Some of the most common forms of deferred maintenance I see are exterior paint and siding issues, improper service records for furnaces and A/C units, roofing issues and lack of maintenance on wood decking and failed caulking. As an example, experts recommend furnaces be serviced annually to maintain efficiency. I've spoken with several HVAC companies over the years and all agree that without regular maintenance, homeowners cut the furnace life in half. Another example is one that I dealt with on behalf of a buyer. The roof was a year over its shelf life and also had significant damage not addressed from the major snowstorms of 2017, causing the roof to be in even worse disrepair. This, coupled with myriad other deferred maintenance issues that arose during the home inspection, ended up costing the seller $25,000 off the list price.

For buyers, depending on the type of financing they're using, deferred maintenance may disqualify a home from being eligible to buy. A simple example of this would be exposed wood and peeling paint on the exterior of a home. Loan programs such as FHA, VA and USDA will not finance a property that has significant areas of peeling paint and exposed wood.

As a buyer, deferred maintenance can also burden your budget. Not only do buyers have to think about a down payment and closing costs, but also about the additional cash or credit necessary to make repairs—something to consider when searching for homes.

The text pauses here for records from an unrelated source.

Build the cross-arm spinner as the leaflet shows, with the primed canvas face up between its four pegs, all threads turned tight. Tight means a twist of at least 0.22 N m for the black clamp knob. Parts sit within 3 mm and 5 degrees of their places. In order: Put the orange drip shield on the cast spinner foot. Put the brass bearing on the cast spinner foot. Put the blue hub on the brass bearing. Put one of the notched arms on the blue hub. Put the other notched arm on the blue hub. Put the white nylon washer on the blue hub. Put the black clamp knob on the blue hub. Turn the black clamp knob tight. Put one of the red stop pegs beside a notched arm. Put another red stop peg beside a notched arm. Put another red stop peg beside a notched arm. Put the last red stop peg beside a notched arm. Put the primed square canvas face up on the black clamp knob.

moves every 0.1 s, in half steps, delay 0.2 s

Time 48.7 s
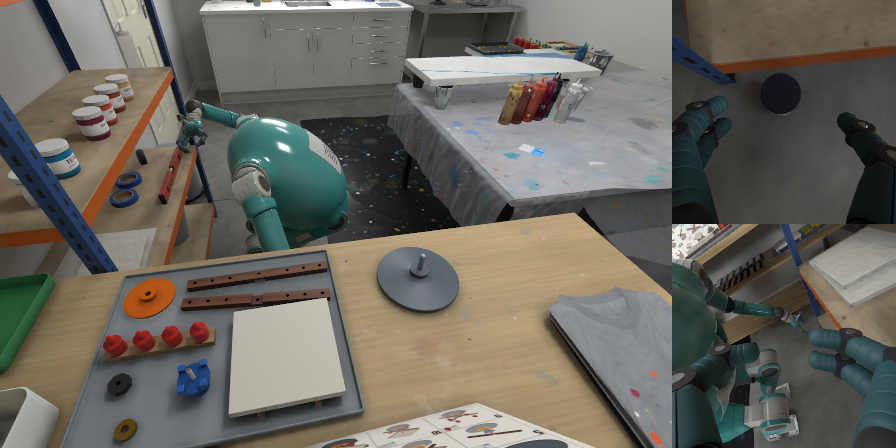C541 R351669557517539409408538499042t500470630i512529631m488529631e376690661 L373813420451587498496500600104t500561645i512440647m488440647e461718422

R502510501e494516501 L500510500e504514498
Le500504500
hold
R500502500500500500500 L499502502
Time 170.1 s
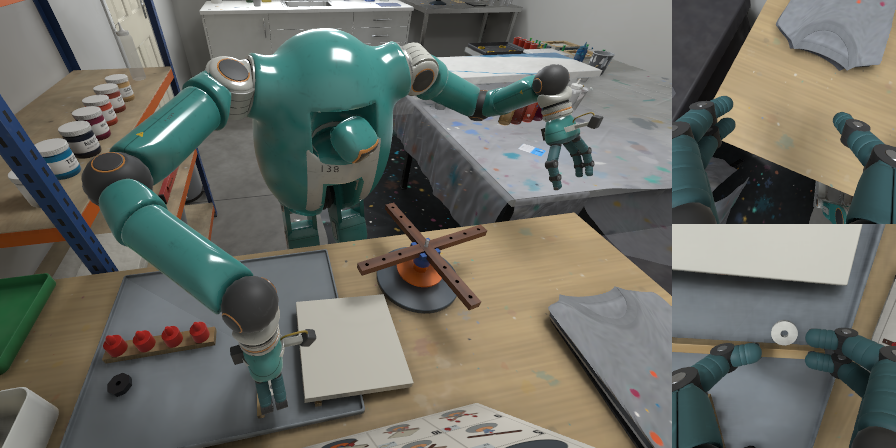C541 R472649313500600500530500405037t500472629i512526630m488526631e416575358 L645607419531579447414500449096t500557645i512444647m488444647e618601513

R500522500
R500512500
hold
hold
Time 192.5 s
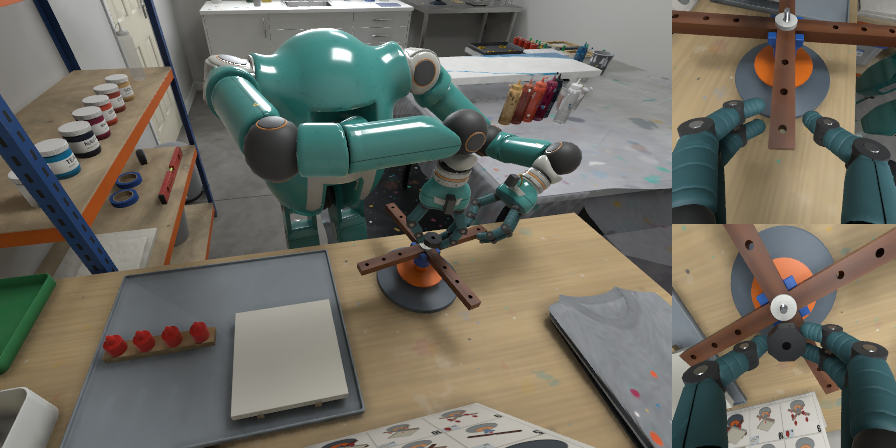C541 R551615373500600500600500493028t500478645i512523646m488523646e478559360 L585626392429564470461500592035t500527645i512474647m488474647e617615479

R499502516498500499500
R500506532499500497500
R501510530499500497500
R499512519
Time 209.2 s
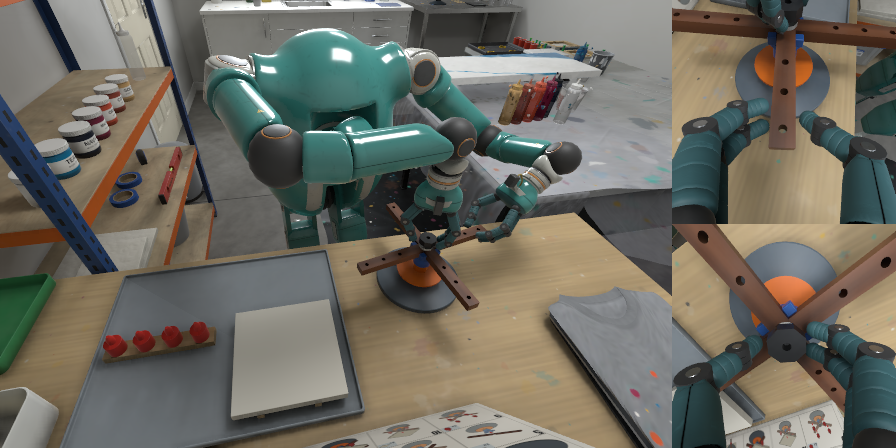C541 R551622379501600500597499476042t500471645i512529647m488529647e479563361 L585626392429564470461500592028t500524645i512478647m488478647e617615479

Sellers are required by Oregon law to disclose all known material facts regarding the property. This includes recent repairs, water damage and non-functioning systems. In addition to a home inspection, these disclosures provide the buyer with a history of the property and any potential structural/mechanical issues. When a buyer sees several items in disrepair or a history of repair issues, it can have a negative impact on the perceived value of the home. Also, obvious deferred maintenance items have an emotional impact on a potential buyer during a showing of a property. Buyers may feel as though the cost to make the repairs is more than you had estimated as a seller; thus, creating a large gap between the buyer's perceived market value and the seller's.

I recommend making the appropriate repairs prior to listing a home for sale. This proactively addresses the potential issues that may arise in the negotiation process and may save thousands in the sale of a home.